Your coffee is like Chris Wallace’s nice little conservative hit job on Fox: bitterness has replaced the false promise of deliciousness.

What, me worry? said...

“Ed, would you please send some coffee over to those three Chinese chicks across the street? They’re wearing hubcaps for hats, so ask them if they’d like to ‘lay some rubber’ with the first black President.”

prince of leaves said...

Bill's thought bubble: "Funny, this espresso Hillary fetched for me tastes like almonds..."

prince of leaves said...

Message in Bill's tea leaves: "LEGACY HOSED -- LIES EXPOSED"

prince of leaves said...

Queer Trenchcoated SS Eye for the Ex-Presidential Guy: "My god, what was he thinking? Bill's much too butch to wear a sweater over his shoulders..."

prince of leaves said...

The SS was less concerned at that moment with any safety threats than that the thought of the papparazzi photographing Ronald McDonald covertly passing Bill the deceptively-marked bag of doctor-prohibited Triple Big Macs with Bacon and Extra Cheese.

prince of leaves said...

(Oops -- "...that the thought of..." = "with")

prince of leaves said...

Mary Elizabeth Jaworsky, Catholic ecstatic, beams with euphoria as she witnesses an apparition of the Avenging Hand of God hovering over an unwitting Bill Clinton.

What, me worry? said...

“Hill detests corporate coffee mills and would never be caught dead in something as petit-bourgeois as a Starbucks, which is why I come here so often.”

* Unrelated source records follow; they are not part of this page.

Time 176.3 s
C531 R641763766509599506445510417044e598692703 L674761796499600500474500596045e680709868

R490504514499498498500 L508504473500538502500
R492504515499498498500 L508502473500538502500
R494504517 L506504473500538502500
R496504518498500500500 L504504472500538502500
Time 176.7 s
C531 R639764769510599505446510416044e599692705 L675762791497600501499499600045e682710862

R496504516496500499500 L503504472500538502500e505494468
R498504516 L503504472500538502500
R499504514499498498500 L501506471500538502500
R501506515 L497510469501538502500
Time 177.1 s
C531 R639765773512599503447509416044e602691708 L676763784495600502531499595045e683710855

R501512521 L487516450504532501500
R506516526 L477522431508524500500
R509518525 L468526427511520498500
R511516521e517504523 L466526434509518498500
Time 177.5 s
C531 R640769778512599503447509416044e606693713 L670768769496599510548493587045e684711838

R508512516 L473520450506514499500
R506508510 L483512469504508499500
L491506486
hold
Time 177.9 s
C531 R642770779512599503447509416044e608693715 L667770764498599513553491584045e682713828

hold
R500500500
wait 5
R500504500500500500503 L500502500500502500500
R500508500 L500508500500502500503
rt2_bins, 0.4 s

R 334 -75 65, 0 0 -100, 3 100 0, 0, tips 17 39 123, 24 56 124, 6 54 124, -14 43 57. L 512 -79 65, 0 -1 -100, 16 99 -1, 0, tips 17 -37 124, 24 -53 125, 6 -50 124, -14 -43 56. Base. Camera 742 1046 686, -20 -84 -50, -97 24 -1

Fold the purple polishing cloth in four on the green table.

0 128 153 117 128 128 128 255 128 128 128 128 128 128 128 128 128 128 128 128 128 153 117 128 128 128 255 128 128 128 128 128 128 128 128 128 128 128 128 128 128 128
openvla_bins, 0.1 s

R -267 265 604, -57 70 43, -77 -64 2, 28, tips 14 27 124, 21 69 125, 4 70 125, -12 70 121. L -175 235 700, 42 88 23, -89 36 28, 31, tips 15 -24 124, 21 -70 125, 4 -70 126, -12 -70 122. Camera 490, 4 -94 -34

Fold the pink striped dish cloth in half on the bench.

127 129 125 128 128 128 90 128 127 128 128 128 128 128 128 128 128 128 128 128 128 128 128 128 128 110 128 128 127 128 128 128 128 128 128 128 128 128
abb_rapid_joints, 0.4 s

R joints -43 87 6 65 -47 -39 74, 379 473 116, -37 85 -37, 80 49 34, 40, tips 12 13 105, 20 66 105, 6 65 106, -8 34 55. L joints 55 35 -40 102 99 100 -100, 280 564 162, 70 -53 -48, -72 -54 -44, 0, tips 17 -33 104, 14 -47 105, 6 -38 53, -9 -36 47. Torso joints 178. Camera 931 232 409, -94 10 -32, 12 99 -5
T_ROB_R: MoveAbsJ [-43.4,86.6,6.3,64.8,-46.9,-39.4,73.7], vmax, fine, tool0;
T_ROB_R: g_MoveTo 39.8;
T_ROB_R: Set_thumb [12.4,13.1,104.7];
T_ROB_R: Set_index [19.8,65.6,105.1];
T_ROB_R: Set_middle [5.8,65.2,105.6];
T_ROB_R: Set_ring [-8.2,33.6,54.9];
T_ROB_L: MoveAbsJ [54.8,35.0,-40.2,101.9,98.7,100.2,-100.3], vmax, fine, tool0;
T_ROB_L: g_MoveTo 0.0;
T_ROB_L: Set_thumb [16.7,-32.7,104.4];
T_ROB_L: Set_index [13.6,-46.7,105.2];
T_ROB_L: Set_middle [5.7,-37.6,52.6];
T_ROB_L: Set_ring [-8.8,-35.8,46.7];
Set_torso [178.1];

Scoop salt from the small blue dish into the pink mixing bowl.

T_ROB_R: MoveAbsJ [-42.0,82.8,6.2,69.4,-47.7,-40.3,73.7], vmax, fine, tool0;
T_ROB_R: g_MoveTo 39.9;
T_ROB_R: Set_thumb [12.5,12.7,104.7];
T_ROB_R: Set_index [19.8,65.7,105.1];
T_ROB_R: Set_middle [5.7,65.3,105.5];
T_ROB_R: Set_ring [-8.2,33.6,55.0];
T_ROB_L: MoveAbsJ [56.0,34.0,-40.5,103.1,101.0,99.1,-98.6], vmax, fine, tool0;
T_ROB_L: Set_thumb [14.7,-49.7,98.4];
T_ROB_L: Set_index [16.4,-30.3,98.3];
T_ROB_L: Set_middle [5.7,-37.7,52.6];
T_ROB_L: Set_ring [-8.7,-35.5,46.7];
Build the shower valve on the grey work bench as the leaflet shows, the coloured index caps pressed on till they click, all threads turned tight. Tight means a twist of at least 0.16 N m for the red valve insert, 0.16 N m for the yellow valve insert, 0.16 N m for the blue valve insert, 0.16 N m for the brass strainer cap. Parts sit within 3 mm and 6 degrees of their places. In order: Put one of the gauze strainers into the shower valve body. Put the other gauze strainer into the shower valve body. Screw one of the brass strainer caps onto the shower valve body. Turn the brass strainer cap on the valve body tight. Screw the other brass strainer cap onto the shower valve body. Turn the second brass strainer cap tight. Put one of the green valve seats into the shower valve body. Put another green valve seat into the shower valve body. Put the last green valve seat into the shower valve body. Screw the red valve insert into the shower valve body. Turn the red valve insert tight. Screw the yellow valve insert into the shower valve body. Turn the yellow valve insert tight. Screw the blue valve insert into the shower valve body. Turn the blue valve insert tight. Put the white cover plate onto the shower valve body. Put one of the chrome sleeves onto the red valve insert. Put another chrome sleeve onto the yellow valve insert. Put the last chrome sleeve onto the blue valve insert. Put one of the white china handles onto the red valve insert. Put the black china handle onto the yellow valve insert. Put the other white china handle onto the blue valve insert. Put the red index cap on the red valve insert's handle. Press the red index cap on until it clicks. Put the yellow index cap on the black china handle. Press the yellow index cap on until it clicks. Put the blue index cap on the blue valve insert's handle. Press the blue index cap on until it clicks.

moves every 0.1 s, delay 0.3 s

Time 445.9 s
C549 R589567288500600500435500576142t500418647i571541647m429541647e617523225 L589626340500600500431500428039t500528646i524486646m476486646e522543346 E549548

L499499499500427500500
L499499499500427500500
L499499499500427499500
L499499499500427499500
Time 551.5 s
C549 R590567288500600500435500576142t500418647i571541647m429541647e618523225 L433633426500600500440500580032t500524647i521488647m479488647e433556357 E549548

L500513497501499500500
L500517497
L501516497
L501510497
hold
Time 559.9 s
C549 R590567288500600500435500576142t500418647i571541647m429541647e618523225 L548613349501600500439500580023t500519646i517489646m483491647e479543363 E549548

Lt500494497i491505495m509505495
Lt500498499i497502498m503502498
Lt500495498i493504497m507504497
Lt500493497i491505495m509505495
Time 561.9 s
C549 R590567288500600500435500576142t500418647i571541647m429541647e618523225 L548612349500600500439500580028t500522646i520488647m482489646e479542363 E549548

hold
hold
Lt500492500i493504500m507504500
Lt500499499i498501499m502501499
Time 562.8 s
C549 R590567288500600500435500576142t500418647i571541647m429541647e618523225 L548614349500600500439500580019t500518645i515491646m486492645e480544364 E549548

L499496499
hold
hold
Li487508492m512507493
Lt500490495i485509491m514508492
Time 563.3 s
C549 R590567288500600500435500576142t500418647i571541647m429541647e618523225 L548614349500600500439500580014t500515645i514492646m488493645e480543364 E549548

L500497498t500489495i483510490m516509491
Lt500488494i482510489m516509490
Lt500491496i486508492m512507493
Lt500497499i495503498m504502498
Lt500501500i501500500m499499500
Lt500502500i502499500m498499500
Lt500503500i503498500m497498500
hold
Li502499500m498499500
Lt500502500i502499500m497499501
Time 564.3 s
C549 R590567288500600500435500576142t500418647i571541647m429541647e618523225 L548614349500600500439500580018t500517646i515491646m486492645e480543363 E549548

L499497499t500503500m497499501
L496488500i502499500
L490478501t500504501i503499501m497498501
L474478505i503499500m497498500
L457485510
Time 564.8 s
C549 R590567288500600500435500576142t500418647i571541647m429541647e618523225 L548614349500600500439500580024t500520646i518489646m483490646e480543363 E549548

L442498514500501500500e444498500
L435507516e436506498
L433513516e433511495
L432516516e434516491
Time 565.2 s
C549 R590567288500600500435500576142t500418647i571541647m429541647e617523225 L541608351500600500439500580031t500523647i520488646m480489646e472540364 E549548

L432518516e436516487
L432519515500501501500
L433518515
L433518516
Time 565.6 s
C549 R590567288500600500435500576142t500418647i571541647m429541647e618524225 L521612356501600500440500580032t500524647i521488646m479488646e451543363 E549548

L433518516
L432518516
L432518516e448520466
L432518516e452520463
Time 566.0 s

“According to my former Vice President and Father of the Internet, thanks to global warming we’ll be growing coffee beans in northern Greenland within a decade.”

Straight8 said...

No, really. Does this coat make my butt look big?

Mr. Right said...

"Hey, guys, get your act in gear and get me some action over here, stat! You know I always take my coffee with cream and sugar!"

Mr. Right said...

MONICA (from under the table): "Mr. President, we have to stop meeting like this..." {zzziiiipppp!!!}

Silhouette said...

Ha! You thought to distract me with an ex-president and secret service agents, but I see Waldo's elbow!

Mr. Right said...

Coming this summer to a theater near you:

A fastidious and somewhat effeminate Secret Service Agent is forced to live with a slovenly, skirt-chasing ex-President after his wife finally kicks him out. Can these two men share a trendy apartment on Manhattan's Upper East Side --- without driving each other crazy?

Steve Martin and Bill Clinton are...

The Odd Couple.

Rated PGDA (Pretty Gawdamn Awful!)

MP Martin said...

You can sit there with that smirk on your face and ask your questions little girl, but I did everything in my power to stop that little Columbian from hijacking a burro and riding it into the World Trade Center. Now hand me that sugar, my coffee's bitter. And get on the floor and biggie size my fries for me. Mmmmfff mmmfff mmmfff... Another muffburger over here please!

Submariner said...

Trenchcoat guy's thought bubble: "I dunno... They used to be friends, but should I let Staphanopolous 'get a Latte and chat with Bill'?"